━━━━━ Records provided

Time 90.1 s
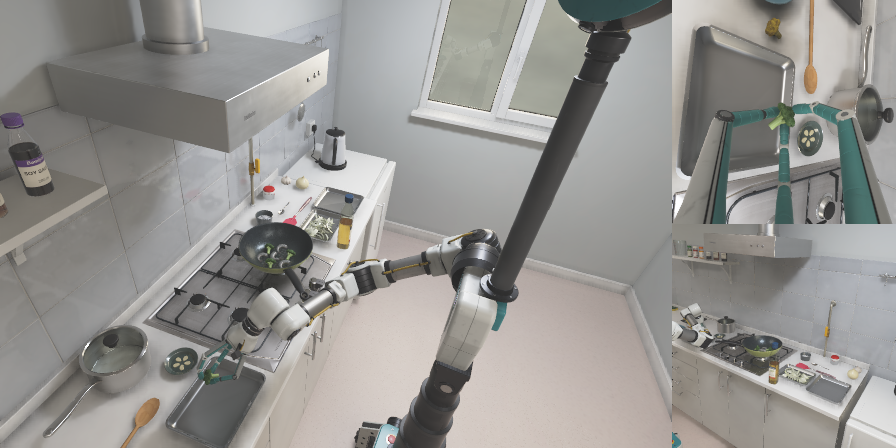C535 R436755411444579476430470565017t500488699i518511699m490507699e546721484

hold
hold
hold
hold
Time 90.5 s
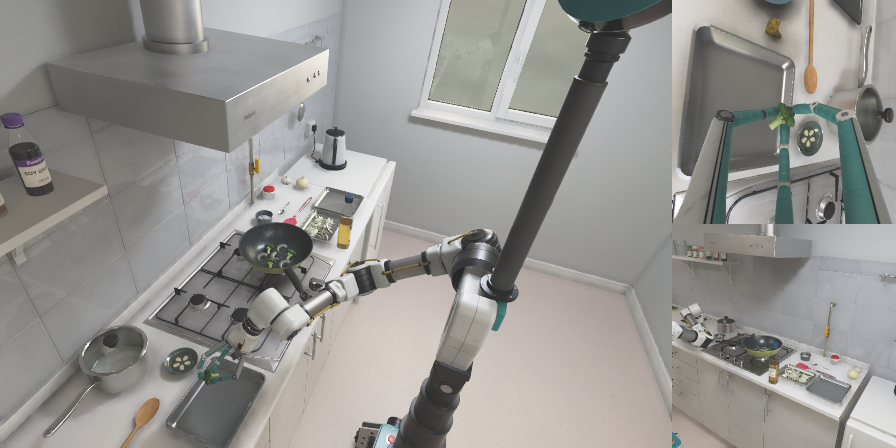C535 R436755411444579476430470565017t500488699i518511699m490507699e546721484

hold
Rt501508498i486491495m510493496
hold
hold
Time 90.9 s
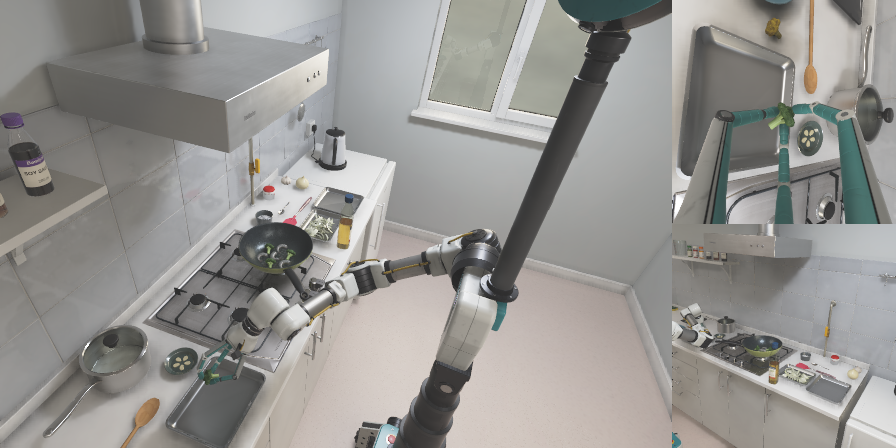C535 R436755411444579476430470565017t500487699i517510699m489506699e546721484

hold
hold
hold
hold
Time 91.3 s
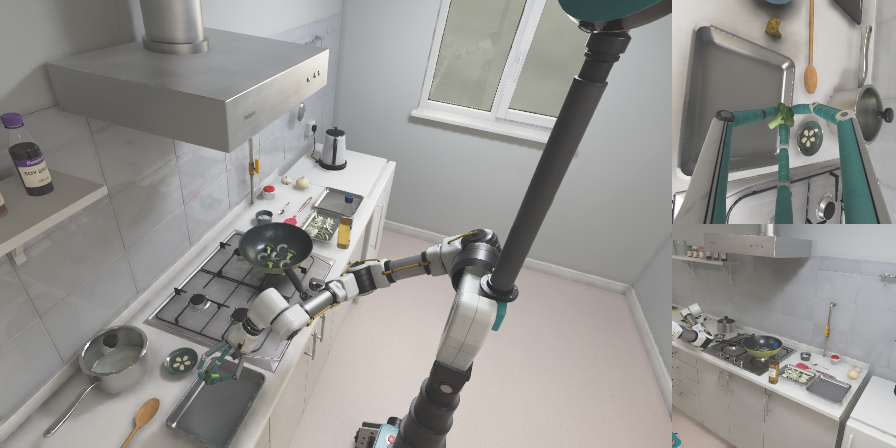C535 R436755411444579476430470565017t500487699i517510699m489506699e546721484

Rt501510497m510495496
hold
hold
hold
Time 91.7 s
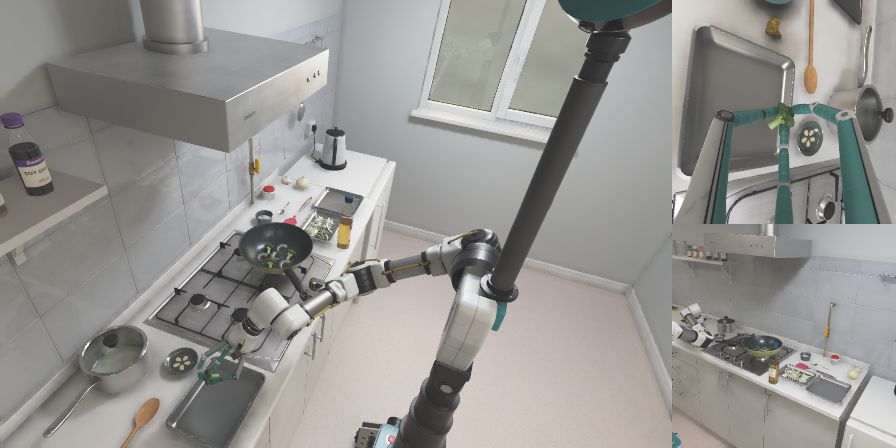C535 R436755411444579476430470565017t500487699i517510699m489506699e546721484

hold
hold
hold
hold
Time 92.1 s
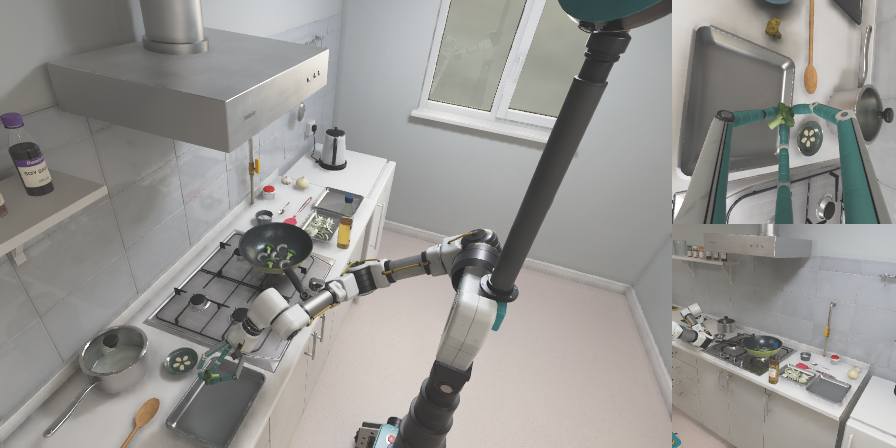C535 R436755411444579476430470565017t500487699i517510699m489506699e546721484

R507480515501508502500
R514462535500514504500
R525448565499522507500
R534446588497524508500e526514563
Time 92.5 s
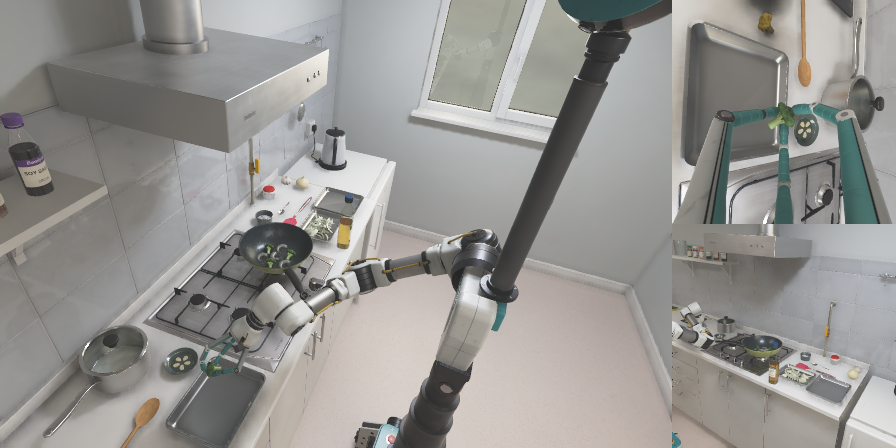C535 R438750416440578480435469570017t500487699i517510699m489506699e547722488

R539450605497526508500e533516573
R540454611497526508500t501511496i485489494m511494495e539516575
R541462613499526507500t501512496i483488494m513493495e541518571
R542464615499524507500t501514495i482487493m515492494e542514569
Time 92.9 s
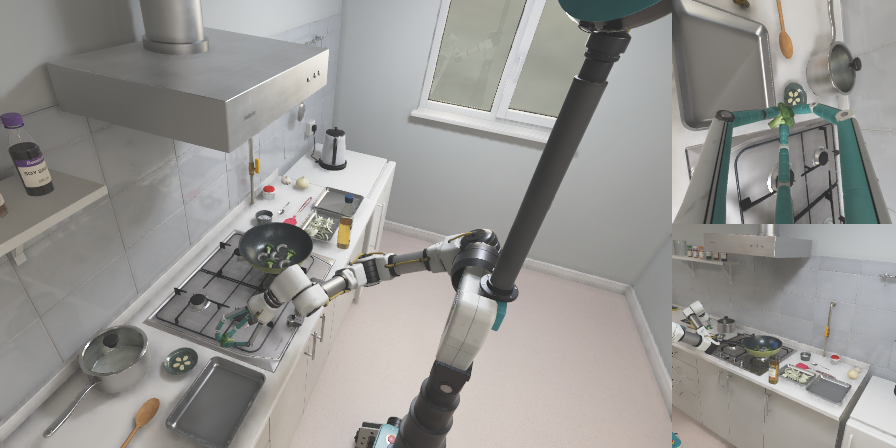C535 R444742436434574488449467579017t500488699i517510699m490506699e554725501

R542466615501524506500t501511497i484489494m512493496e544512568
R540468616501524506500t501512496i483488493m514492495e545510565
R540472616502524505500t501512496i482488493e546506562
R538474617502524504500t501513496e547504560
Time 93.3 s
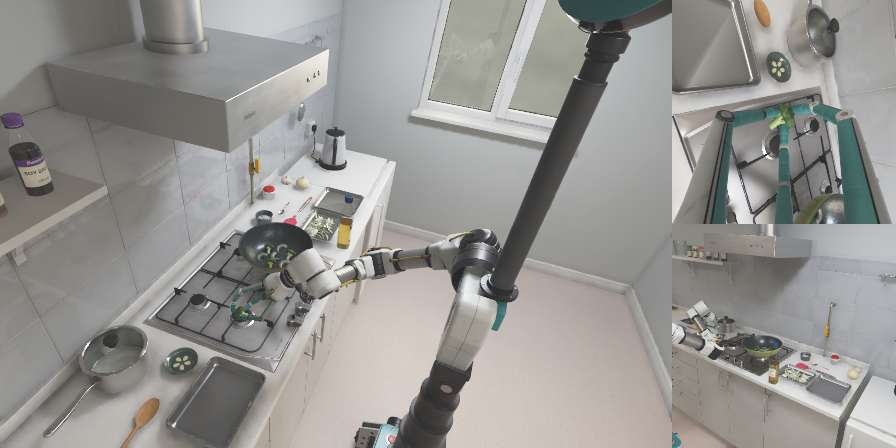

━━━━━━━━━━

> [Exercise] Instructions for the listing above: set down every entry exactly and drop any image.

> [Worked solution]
Time 90.1 s
C535 R436755411444579476430470565017t500488699i518511699m490507699e546721484

hold
hold
hold
hold
Time 90.5 s
C535 R436755411444579476430470565017t500488699i518511699m490507699e546721484

hold
Rt501508498i486491495m510493496
hold
hold
Time 90.9 s
C535 R436755411444579476430470565017t500487699i517510699m489506699e546721484

hold
hold
hold
hold
Time 91.3 s
C535 R436755411444579476430470565017t500487699i517510699m489506699e546721484

Rt501510497m510495496
hold
hold
hold
Time 91.7 s
C535 R436755411444579476430470565017t500487699i517510699m489506699e546721484

hold
hold
hold
hold
Time 92.1 s
C535 R436755411444579476430470565017t500487699i517510699m489506699e546721484

R507480515501508502500
R514462535500514504500
R525448565499522507500
R534446588497524508500e526514563
Time 92.5 s
C535 R438750416440578480435469570017t500487699i517510699m489506699e547722488

R539450605497526508500e533516573
R540454611497526508500t501511496i485489494m511494495e539516575
R541462613499526507500t501512496i483488494m513493495e541518571
R542464615499524507500t501514495i482487493m515492494e542514569
Time 92.9 s
C535 R444742436434574488449467579017t500488699i517510699m490506699e554725501

R542466615501524506500t501511497i484489494m512493496e544512568
R540468616501524506500t501512496i483488493m514492495e545510565
R540472616502524505500t501512496i482488493e546506562
R538474617502524504500t501513496e547504560
Time 93.3 s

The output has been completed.